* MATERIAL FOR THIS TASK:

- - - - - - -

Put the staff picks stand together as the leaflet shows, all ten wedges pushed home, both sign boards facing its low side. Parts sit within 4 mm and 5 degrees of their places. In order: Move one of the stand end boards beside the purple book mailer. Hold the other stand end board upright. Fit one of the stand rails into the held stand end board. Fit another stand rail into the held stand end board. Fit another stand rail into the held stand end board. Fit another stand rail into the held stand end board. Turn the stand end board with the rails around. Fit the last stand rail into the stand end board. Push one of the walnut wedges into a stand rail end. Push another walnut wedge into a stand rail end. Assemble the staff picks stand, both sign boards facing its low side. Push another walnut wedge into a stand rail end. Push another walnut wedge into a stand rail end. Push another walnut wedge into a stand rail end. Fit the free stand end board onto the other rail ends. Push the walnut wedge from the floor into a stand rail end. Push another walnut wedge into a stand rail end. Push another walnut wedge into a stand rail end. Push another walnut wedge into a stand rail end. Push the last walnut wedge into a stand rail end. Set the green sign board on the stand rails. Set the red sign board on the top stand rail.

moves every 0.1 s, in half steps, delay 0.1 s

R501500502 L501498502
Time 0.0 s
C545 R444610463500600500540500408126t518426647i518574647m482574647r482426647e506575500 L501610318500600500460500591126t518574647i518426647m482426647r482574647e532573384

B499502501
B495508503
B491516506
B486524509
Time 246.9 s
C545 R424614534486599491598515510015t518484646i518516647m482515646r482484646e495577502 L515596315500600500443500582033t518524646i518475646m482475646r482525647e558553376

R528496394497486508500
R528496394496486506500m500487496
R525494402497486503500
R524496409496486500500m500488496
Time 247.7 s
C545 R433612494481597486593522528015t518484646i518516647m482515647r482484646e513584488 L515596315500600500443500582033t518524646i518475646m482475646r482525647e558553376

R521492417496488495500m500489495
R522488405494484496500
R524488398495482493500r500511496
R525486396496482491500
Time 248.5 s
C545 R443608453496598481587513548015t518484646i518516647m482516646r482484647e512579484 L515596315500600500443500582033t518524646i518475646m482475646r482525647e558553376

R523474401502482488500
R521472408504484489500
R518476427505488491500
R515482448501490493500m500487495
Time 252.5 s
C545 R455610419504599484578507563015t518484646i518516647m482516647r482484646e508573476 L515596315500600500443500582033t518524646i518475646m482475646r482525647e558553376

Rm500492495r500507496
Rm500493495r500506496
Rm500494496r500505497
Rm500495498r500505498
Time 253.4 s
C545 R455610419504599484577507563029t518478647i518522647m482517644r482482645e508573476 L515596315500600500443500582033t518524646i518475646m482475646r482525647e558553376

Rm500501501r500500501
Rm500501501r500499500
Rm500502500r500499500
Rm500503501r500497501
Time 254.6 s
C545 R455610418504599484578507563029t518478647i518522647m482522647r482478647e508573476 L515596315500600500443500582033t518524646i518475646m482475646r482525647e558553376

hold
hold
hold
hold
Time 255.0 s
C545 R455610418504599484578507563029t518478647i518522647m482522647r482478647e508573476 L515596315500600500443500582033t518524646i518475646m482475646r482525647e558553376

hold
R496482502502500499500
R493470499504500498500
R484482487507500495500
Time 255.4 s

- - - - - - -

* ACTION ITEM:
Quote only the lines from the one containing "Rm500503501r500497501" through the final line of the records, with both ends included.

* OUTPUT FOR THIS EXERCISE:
Rm500503501r500497501
Time 254.6 s
C545 R455610418504599484578507563029t518478647i518522647m482522647r482478647e508573476 L515596315500600500443500582033t518524646i518475646m482475646r482525647e558553376

hold
hold
hold
hold
Time 255.0 s
C545 R455610418504599484578507563029t518478647i518522647m482522647r482478647e508573476 L515596315500600500443500582033t518524646i518475646m482475646r482525647e558553376

hold
R496482502502500499500
R493470499504500498500
R484482487507500495500
Time 255.4 s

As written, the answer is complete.